Non-metric analysis of temporal patterns captured in microarray data

Y-h. Taguchi1, Y. Oono2
1tag@granular.com, Department of Physics, Chuo Universit; 2y-oono@uiuc.edu, Department of Physics, UIUC

The gene activities in the transcriptional response of cell cycle-synchronized human fibroblasts to serum [Lyer et al. Science 283, 83-87 (1999)] is analyzed by our novel nonmetric multidimensional scaling algorithm. Although the analysis of the microarray data with the aid of principal component analysis cannot clearly unravel the temproal order in the data, our intrinsically nonlinear analysis method unambiguously gives a ring-like arrangement of the genes, along which the gene activity peak rotates in time in an orderly fashion.

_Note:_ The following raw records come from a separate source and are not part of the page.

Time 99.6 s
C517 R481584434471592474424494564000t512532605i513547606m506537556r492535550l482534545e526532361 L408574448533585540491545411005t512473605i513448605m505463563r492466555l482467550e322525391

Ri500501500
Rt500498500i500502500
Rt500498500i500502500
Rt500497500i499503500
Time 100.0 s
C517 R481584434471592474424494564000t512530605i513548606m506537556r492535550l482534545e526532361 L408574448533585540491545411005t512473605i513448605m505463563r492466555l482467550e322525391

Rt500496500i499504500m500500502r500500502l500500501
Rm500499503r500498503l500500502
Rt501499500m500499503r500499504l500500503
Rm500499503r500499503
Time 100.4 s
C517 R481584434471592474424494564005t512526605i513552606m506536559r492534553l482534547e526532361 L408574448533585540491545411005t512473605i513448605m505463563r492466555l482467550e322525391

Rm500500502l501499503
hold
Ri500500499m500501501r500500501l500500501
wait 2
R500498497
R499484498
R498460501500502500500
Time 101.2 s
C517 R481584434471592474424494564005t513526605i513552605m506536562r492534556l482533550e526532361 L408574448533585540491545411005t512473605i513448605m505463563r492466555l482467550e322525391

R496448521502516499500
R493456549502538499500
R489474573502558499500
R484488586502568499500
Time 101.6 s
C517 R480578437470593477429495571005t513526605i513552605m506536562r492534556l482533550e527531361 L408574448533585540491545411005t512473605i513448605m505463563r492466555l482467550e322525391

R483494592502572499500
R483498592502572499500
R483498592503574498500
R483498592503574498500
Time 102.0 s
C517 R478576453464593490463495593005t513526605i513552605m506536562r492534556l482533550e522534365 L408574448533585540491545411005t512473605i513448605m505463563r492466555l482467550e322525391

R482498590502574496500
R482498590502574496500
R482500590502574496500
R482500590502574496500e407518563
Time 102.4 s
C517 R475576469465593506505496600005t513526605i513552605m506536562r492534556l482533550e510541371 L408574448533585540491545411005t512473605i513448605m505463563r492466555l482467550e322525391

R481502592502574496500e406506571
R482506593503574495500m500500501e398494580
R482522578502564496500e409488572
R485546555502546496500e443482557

Although our method is fully unsupervised, the obtained results
are comparable to the results that would be obtained by detailed Fourier analysis(cf. http://www.granular.com/MDS/fig_ISMB2003.pdf ). Thus, our result emphasizes that data mining is intrinsically a nonlinear analysis, and nonmetric MDS could be a powerful means. Especially, our novel nMDS algorithm is maximally non-metric and is designed for large scale data sets, so it could be a useful data mining method for bioinformatics data as well as other biological data sets such as ecological, phylogenetic, and biochemical ones.